Inside, the lobby was bustling, as corporate parties or select private individuals checked in, checked out, or met for the evening’s activities. Dragnie’s driver said, “I’ll get your key. Don’t bother looking for an elevator. There isn’t one.” He pointed to a row of three arches standing off to the side of the main desk. “Just walk through one of those. It will read the key and instantly teleport you to your door. It’s something Mr. Glatt invented while ironing a shirt one day. We’re hoping to develop its use to transport the barrels of oil Flint Buttslammer figured out how to refine from spider webs. The idea… but look at me, telling you all this, when you probably know more than I do…”

“No. Go on.”

“Well, the idea is to transport the oil right from the webs in the caves to the refinery started by Clunk Fistpuncher, when he came here after abandoning his career as the foremost legal ethicist in the world. Oh, good, here’s ‘Mr. Fasnacht.’” He indicated a man in work pants and a rough-weaved shirt who, smiling with purest politeness, approached.

“Miss Tagbord. A pleasure. We’ve been looking forward to your arrival.”

She shook the proffered hand. “Thank you, Mister—?”

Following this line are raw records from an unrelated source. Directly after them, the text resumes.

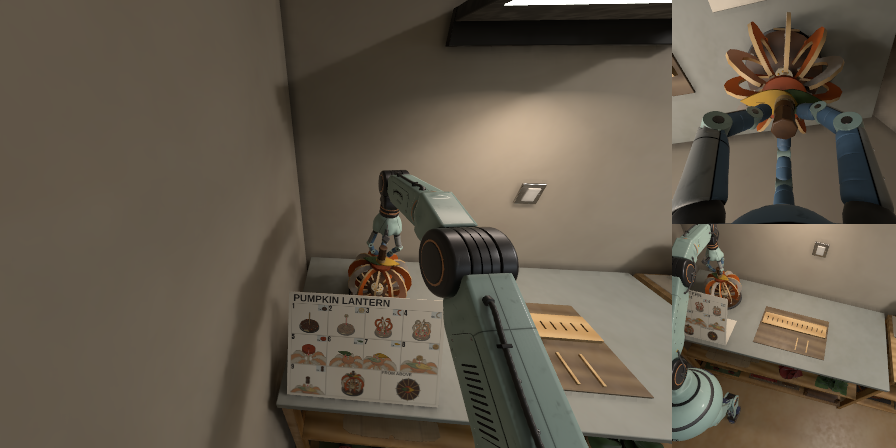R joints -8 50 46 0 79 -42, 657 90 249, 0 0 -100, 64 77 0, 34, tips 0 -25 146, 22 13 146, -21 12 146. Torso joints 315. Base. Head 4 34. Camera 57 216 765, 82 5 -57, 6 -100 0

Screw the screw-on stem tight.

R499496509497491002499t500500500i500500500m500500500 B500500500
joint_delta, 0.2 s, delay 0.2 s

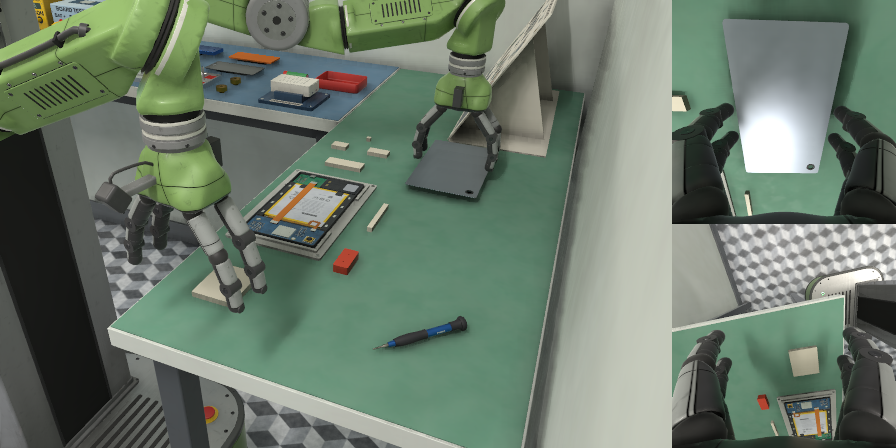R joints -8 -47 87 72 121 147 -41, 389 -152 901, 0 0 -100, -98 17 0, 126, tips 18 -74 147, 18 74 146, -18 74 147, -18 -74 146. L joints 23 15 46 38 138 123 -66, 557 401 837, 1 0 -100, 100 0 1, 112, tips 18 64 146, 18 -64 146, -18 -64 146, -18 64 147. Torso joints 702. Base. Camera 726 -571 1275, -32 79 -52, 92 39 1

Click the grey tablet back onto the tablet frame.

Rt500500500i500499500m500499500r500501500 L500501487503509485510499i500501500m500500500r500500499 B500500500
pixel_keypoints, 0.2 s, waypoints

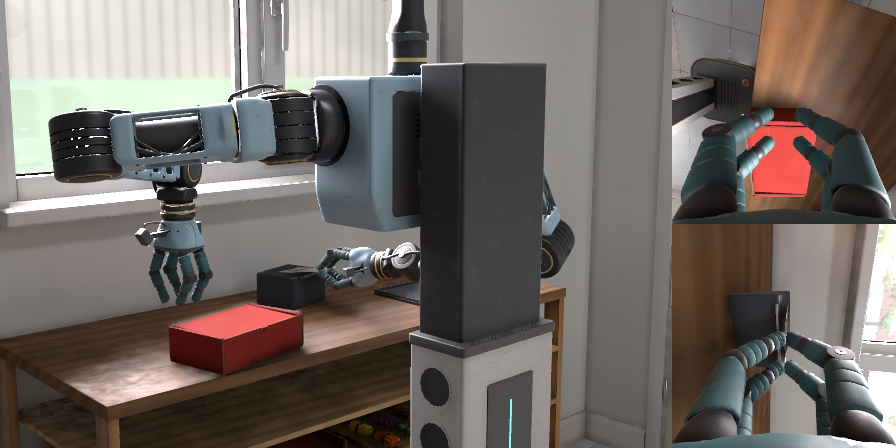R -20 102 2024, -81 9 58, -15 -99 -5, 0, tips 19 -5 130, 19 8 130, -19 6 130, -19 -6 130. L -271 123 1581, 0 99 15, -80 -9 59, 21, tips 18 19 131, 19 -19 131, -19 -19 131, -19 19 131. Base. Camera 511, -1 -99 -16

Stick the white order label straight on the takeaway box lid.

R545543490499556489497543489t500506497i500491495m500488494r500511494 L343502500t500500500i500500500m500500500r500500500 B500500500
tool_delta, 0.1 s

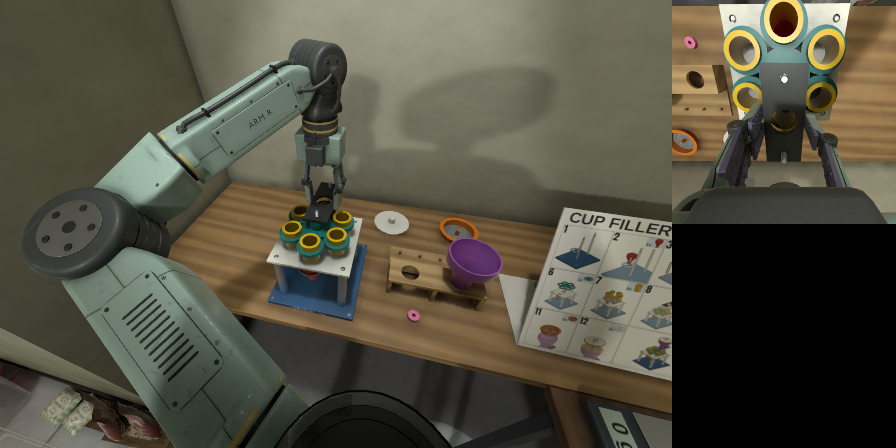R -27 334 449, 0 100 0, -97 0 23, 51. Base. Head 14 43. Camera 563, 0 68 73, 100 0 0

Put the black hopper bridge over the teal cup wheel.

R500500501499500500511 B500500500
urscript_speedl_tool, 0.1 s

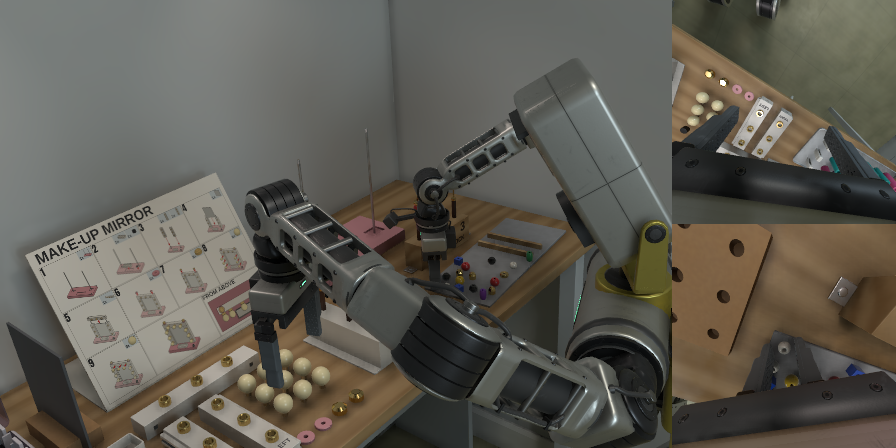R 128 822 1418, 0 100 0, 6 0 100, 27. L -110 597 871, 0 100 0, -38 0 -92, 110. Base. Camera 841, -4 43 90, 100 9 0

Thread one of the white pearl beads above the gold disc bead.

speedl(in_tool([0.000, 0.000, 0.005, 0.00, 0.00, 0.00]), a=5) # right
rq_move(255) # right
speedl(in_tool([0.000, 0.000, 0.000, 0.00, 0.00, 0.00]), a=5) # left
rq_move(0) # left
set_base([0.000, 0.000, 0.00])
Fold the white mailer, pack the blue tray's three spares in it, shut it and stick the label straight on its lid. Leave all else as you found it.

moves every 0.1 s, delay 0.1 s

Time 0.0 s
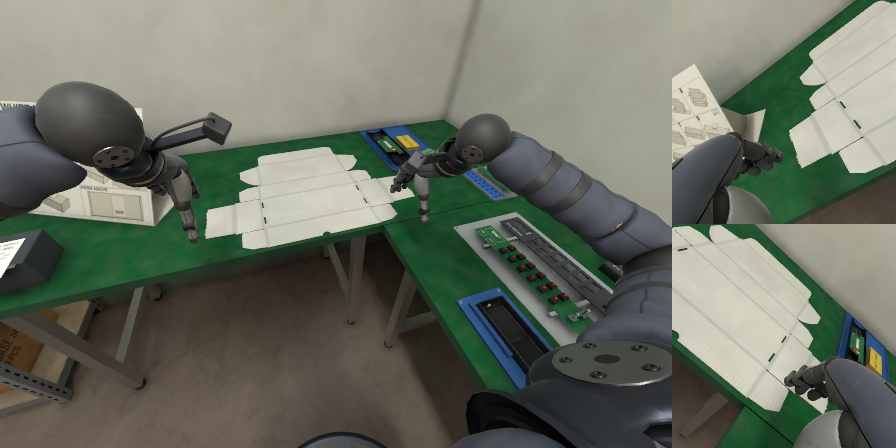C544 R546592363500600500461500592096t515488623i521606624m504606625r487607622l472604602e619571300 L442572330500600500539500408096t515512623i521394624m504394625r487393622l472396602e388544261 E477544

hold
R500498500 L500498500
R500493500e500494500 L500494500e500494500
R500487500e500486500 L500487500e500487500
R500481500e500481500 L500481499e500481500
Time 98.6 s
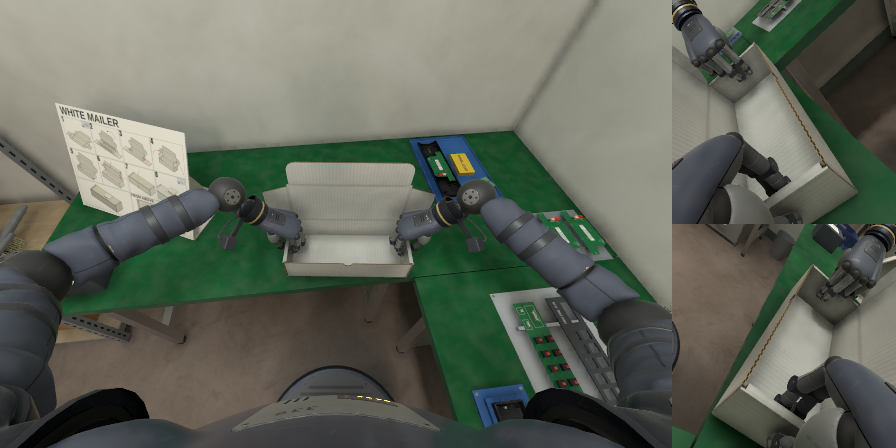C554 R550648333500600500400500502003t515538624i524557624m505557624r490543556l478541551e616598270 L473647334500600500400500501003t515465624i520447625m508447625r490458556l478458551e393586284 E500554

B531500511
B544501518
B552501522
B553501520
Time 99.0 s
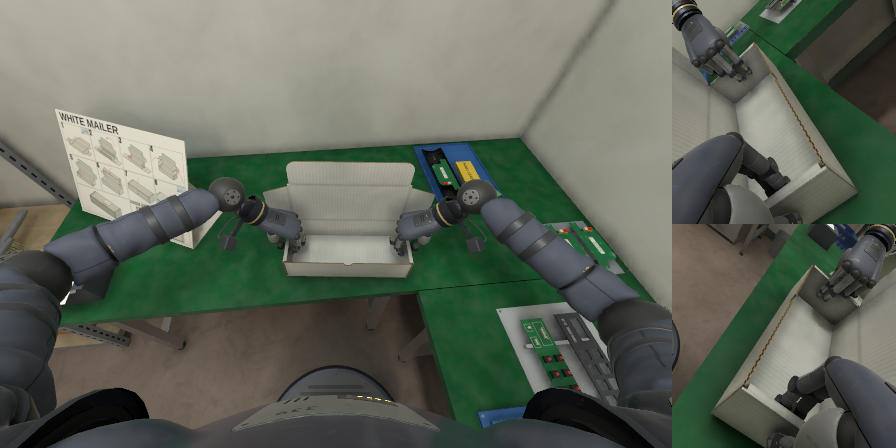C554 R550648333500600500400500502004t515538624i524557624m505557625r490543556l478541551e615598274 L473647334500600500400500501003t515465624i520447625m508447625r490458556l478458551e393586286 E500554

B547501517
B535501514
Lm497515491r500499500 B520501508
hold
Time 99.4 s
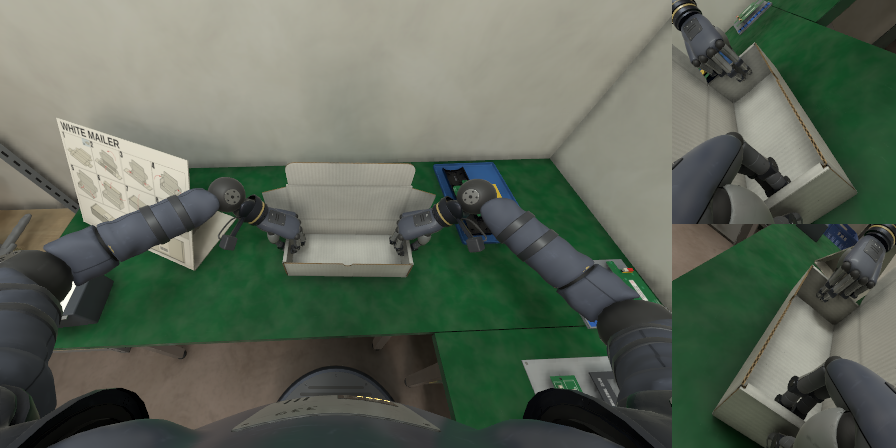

“Make it ‘Mister Fasnacht.’” He chuckled. “It will hardly surprise you learn that I’m not actually Faustus Fasnacht. My real name is Mike Hunt. But here at the Gorge we do our best to maintain the atmosphere and the values of what the original founders brought when they first created this retreat ten years ago. All the buildings, all the roads, all the shops and factories, even the landscaping, have been meticulously preserved from the original period. The Glatt’s Gorge Foundation employs a number of us to staff the conference center, and we do our part to contribute to the illusion that each visitor, whether on officially-sponsored corporate retreat or on a personal sabbatical at our Committee’s exclusive invitation, feel that he—or she!—is taking part in something very like the original strike that Mr. Glatt called before the Great Takeover, and that Mr. Fasnacht bankrolled with his property here in the mountains.” He chuckled. “Why, if you’re with us long enough, you’ll likely run into the chap playing John Glatt himself. That should be an interesting experience for you.”